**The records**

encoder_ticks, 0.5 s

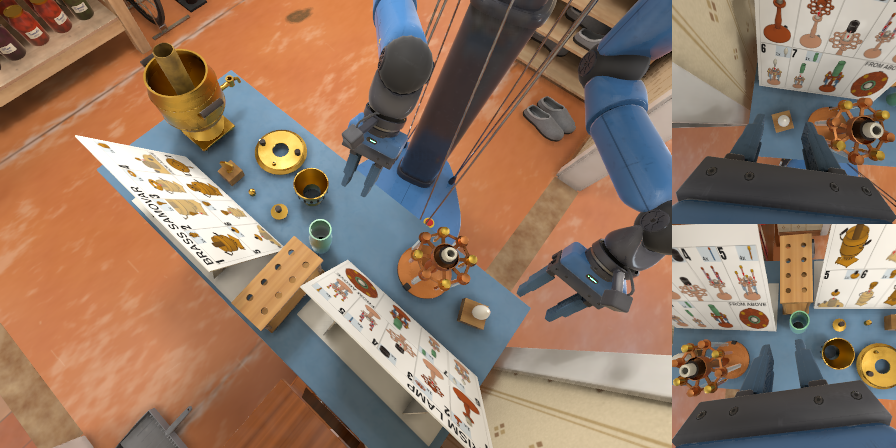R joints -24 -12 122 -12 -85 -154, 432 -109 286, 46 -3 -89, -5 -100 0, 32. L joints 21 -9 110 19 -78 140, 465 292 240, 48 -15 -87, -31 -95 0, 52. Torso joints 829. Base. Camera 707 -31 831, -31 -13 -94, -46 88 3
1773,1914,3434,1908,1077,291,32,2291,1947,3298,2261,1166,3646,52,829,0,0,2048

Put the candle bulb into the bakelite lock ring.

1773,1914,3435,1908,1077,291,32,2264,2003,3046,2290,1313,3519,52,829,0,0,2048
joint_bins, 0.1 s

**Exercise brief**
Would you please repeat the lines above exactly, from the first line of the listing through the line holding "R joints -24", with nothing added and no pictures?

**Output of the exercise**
encoder_ticks, 0.5 s

R joints -24 -12 122 -12 -85 -154, 432 -109 286, 46 -3 -89, -5 -100 0, 32. L joints 21 -9 110 19 -78 140, 465 292 240, 48 -15 -87, -31 -95 0, 52. Torso joints 829. Base. Camera 707 -31 831, -31 -13 -94, -46 88 3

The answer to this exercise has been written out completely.